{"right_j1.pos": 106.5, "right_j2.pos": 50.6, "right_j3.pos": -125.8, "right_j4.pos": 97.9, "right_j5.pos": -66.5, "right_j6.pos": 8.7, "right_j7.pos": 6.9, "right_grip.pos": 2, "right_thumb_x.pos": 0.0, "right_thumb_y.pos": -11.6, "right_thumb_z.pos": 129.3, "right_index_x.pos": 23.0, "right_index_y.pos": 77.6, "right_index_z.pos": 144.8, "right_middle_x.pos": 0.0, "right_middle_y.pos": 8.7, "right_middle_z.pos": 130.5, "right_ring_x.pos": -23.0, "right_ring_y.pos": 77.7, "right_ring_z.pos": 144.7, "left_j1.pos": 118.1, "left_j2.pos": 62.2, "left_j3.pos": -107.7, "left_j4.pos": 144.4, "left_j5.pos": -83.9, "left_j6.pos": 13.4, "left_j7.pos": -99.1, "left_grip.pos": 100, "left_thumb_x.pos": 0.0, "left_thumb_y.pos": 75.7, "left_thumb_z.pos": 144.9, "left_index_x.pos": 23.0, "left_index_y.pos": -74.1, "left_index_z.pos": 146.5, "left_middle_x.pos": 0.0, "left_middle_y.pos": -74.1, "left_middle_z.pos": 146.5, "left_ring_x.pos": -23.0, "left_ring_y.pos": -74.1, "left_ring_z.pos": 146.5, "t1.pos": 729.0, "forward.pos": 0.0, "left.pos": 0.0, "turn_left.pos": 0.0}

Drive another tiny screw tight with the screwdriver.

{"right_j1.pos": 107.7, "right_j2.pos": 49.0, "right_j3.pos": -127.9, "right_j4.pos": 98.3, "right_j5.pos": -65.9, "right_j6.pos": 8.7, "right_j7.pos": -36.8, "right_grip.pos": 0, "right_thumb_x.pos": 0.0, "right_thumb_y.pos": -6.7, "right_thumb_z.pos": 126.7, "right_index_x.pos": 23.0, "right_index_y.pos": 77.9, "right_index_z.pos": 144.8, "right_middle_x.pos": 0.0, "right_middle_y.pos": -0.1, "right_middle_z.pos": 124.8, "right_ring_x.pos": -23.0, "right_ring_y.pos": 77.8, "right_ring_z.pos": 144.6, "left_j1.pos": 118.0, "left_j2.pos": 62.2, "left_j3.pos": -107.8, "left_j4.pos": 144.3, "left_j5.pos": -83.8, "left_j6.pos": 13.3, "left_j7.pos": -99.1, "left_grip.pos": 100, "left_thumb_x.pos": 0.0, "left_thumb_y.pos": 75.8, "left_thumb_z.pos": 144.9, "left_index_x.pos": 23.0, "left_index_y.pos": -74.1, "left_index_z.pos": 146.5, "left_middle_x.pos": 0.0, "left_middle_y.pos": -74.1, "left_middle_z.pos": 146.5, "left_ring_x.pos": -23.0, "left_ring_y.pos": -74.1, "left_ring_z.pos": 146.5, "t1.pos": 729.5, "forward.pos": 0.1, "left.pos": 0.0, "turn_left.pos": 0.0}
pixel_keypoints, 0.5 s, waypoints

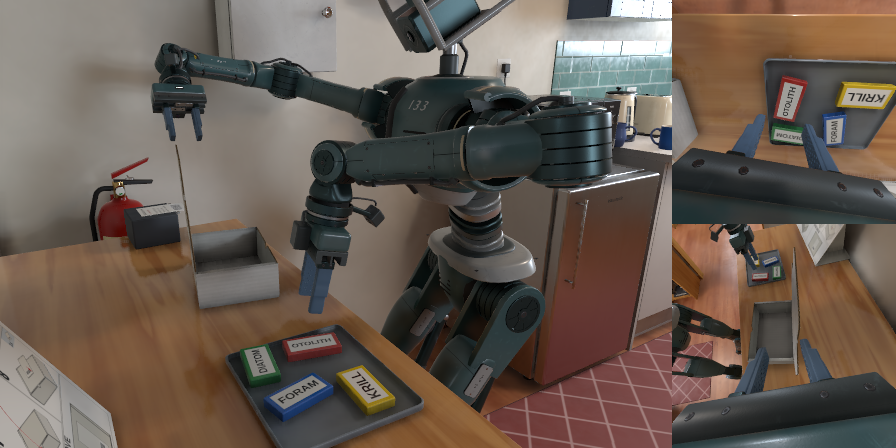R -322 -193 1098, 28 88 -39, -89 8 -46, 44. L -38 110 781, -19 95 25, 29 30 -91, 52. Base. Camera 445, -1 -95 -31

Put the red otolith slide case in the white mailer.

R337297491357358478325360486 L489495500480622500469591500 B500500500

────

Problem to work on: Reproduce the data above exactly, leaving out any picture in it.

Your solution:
{"right_j1.pos": 106.5, "right_j2.pos": 50.6, "right_j3.pos": -125.8, "right_j4.pos": 97.9, "right_j5.pos": -66.5, "right_j6.pos": 8.7, "right_j7.pos": 6.9, "right_grip.pos": 2, "right_thumb_x.pos": 0.0, "right_thumb_y.pos": -11.6, "right_thumb_z.pos": 129.3, "right_index_x.pos": 23.0, "right_index_y.pos": 77.6, "right_index_z.pos": 144.8, "right_middle_x.pos": 0.0, "right_middle_y.pos": 8.7, "right_middle_z.pos": 130.5, "right_ring_x.pos": -23.0, "right_ring_y.pos": 77.7, "right_ring_z.pos": 144.7, "left_j1.pos": 118.1, "left_j2.pos": 62.2, "left_j3.pos": -107.7, "left_j4.pos": 144.4, "left_j5.pos": -83.9, "left_j6.pos": 13.4, "left_j7.pos": -99.1, "left_grip.pos": 100, "left_thumb_x.pos": 0.0, "left_thumb_y.pos": 75.7, "left_thumb_z.pos": 144.9, "left_index_x.pos": 23.0, "left_index_y.pos": -74.1, "left_index_z.pos": 146.5, "left_middle_x.pos": 0.0, "left_middle_y.pos": -74.1, "left_middle_z.pos": 146.5, "left_ring_x.pos": -23.0, "left_ring_y.pos": -74.1, "left_ring_z.pos": 146.5, "t1.pos": 729.0, "forward.pos": 0.0, "left.pos": 0.0, "turn_left.pos": 0.0}

Drive another tiny screw tight with the screwdriver.

{"right_j1.pos": 107.7, "right_j2.pos": 49.0, "right_j3.pos": -127.9, "right_j4.pos": 98.3, "right_j5.pos": -65.9, "right_j6.pos": 8.7, "right_j7.pos": -36.8, "right_grip.pos": 0, "right_thumb_x.pos": 0.0, "right_thumb_y.pos": -6.7, "right_thumb_z.pos": 126.7, "right_index_x.pos": 23.0, "right_index_y.pos": 77.9, "right_index_z.pos": 144.8, "right_middle_x.pos": 0.0, "right_middle_y.pos": -0.1, "right_middle_z.pos": 124.8, "right_ring_x.pos": -23.0, "right_ring_y.pos": 77.8, "right_ring_z.pos": 144.6, "left_j1.pos": 118.0, "left_j2.pos": 62.2, "left_j3.pos": -107.8, "left_j4.pos": 144.3, "left_j5.pos": -83.8, "left_j6.pos": 13.3, "left_j7.pos": -99.1, "left_grip.pos": 100, "left_thumb_x.pos": 0.0, "left_thumb_y.pos": 75.8, "left_thumb_z.pos": 144.9, "left_index_x.pos": 23.0, "left_index_y.pos": -74.1, "left_index_z.pos": 146.5, "left_middle_x.pos": 0.0, "left_middle_y.pos": -74.1, "left_middle_z.pos": 146.5, "left_ring_x.pos": -23.0, "left_ring_y.pos": -74.1, "left_ring_z.pos": 146.5, "t1.pos": 729.5, "forward.pos": 0.1, "left.pos": 0.0, "turn_left.pos": 0.0}
pixel_keypoints, 0.5 s, waypoints

R -322 -193 1098, 28 88 -39, -89 8 -46, 44. L -38 110 781, -19 95 25, 29 30 -91, 52. Base. Camera 445, -1 -95 -31

Put the red otolith slide case in the white mailer.

R337297491357358478325360486 L489495500480622500469591500 B500500500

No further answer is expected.